La pandemia ocasionada por el Covid19 ha vuelto a traer a la palestra el debate entre «lo público» y «lo privado». Este debate ha sido y es especialmente intenso en relación con la sanidad y la educación.
En este debate, hay posiciones que identifican lo «público» con lo estatal y, por derivación, con el «bien común», y lo elevan a la categoría de un absoluto que acaba excluyendo a la iniciativa privada de la contribución a éste bien. El problema surge porque la iniciativa privada no es sino la misma sociedad civil en acción que, de este modo, se ve excluida de la contribución a favor de «lo común», frente a un Estado que asume para sí toda iniciativa en cualquier ámbito (así, hasta los poderes públicos nos dicen cómo y qué tenemos que celebrar en las fiestas de nuestro pueblo o nuestro barrio). Se trata de un Estado en el que los poderes públicos no creen en la iniciativa de la sociedad civil (principio de subsidiariedad) y a la que consideran un adversario al que combatir.
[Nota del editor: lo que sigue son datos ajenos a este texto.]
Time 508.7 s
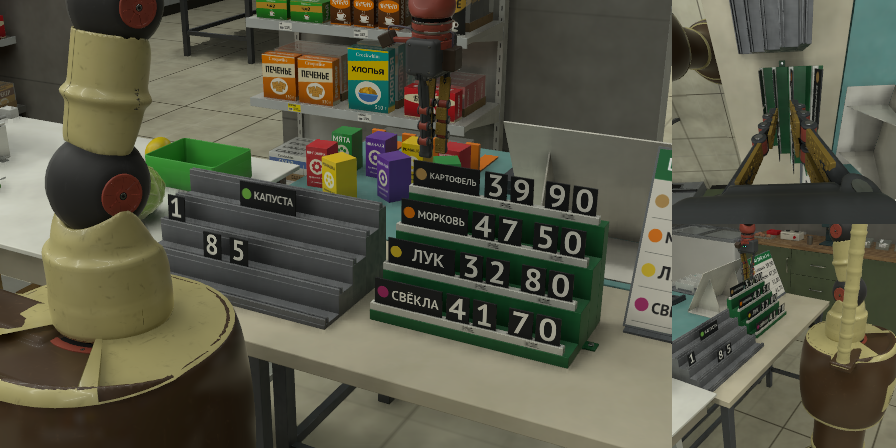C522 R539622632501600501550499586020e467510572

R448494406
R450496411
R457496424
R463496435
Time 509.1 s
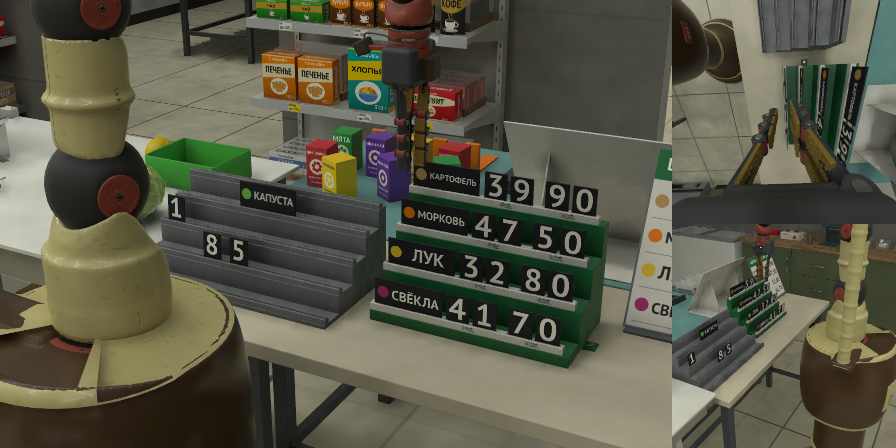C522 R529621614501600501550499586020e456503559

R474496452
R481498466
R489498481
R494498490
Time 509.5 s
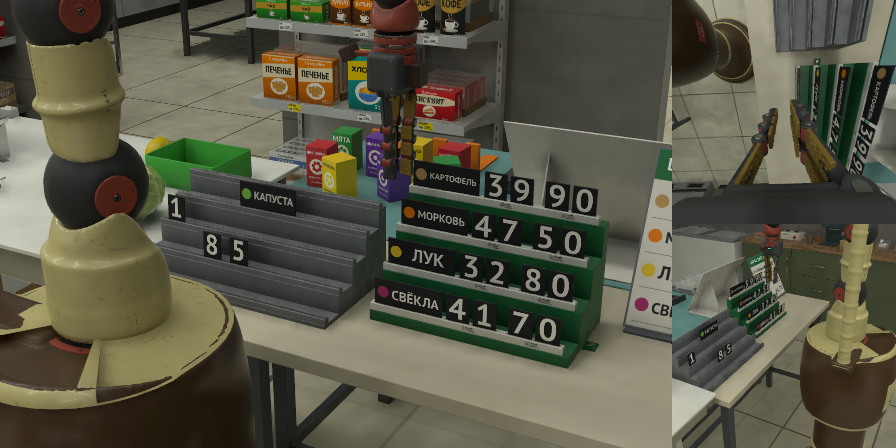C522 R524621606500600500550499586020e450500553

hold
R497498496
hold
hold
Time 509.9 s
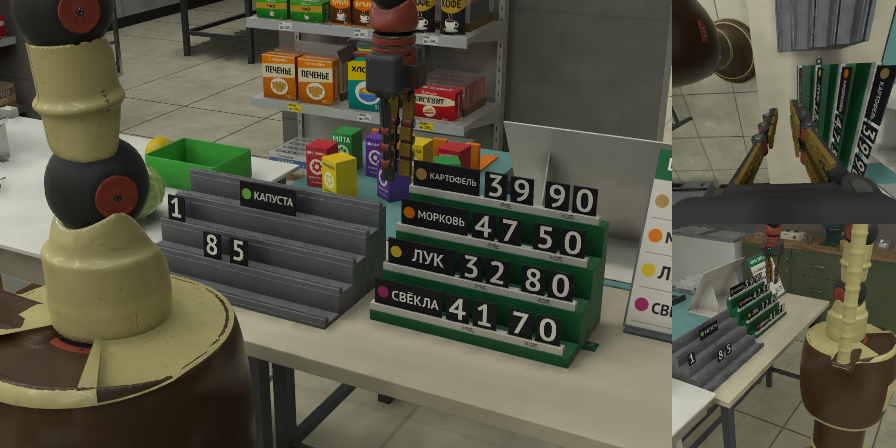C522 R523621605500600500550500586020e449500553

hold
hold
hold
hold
A esta identificación entre «lo público» y lo estatal, se une además la asignación de su carácter gratuito, frente a la iniciativa privada, regida, por el contario, por el ánimo de lucro.
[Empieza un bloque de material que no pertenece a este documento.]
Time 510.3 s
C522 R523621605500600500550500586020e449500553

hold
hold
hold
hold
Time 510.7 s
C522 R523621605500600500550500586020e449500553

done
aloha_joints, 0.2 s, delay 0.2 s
En el marco de esta dialéctica, en el ámbito educativo se afirma que la escuela pública es la única que garantiza la igualdad de oportunidades porque, entre otras cosas, es gratuita para las familias, frente a una escuela privada que conlleva un coste para éstas porque tiene afán de lucro.
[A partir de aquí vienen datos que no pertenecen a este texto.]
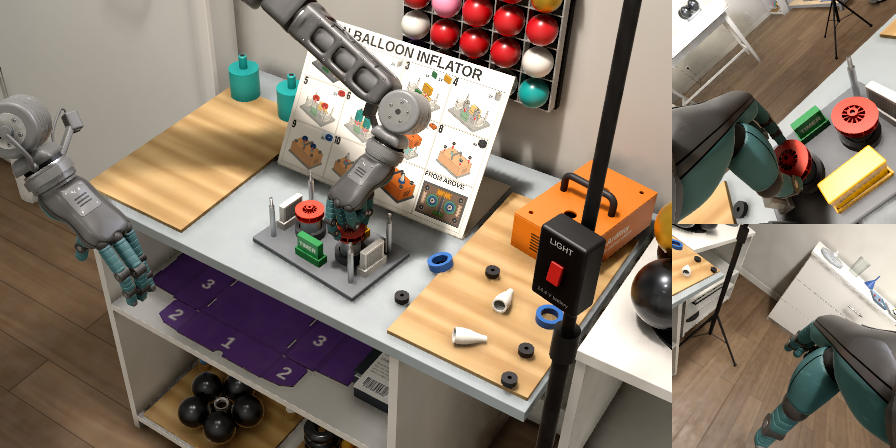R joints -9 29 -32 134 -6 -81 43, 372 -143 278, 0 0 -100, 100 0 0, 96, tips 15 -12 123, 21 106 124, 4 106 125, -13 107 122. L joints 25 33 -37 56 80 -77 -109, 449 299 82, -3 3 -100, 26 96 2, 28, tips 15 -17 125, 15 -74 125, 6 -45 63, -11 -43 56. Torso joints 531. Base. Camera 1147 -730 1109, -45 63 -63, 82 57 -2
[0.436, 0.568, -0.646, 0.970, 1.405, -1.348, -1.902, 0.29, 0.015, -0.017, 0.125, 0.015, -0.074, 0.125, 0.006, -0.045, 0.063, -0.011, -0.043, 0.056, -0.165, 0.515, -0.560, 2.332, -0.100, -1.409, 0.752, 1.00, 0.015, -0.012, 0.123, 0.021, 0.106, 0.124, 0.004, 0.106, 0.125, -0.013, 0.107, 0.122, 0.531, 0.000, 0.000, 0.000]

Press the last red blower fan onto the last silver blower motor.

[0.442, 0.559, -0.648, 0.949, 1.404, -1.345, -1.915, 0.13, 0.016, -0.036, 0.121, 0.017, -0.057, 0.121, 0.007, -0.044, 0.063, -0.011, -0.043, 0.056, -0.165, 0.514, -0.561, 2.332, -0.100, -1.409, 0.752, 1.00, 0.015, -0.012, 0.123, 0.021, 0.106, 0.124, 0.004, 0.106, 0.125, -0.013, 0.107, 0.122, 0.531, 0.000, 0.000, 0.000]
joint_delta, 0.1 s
En respuesta a este maniqueísmo hemos de recordar, pues existe cierta confusión en la ciudadanía, que en nuestro sistema educativo existen dos tipos de centros: públicos y privados. Los primeros son de titularidad estatal y los segundos de titularidad privada. Los centros privados pueden ser además concertados. Es decir, tener suscrito un concierto con la Administración educativa con el objeto de impartir la enseñanza en condiciones de gratuidad, garantizándose de este modo la libertad de enseñanza.
Los centros públicos y los centros privados-concertados son denominados como centros sostenidos con fondos públicos. Ambos modelos, por lo tanto, imparten la enseñanza en condiciones de gratuidad y se encuentran al servicio de la igualdad de oportunidades de sus alumnos.
Ahora bien, no hay que dejarse engañar por la aporía de la gratuidad de los servicios públicos. Que los ciudadanos no tengan que pagar por acudir a un centro educativo público o privado-concertado o a un hospital público no quiere decir que estos servicios sean gratuitos en términos de costes para el erario público. Estos servicios son financiados a través de los impuestos que pagamos los ciudadanos y las empresas. Por lo tanto no son gratuitos en términos absolutos (otra cosa es que cada uno contribuya a su financiación en función de su capacidad económica y a través de un sistema fiscal progresivo). Es más, en la escuela pública también las familias tienen que abonar determinados servicios y/o actividades.
En suma, ni «lo público» se agota en el Estado ni es gratuito en absoluto.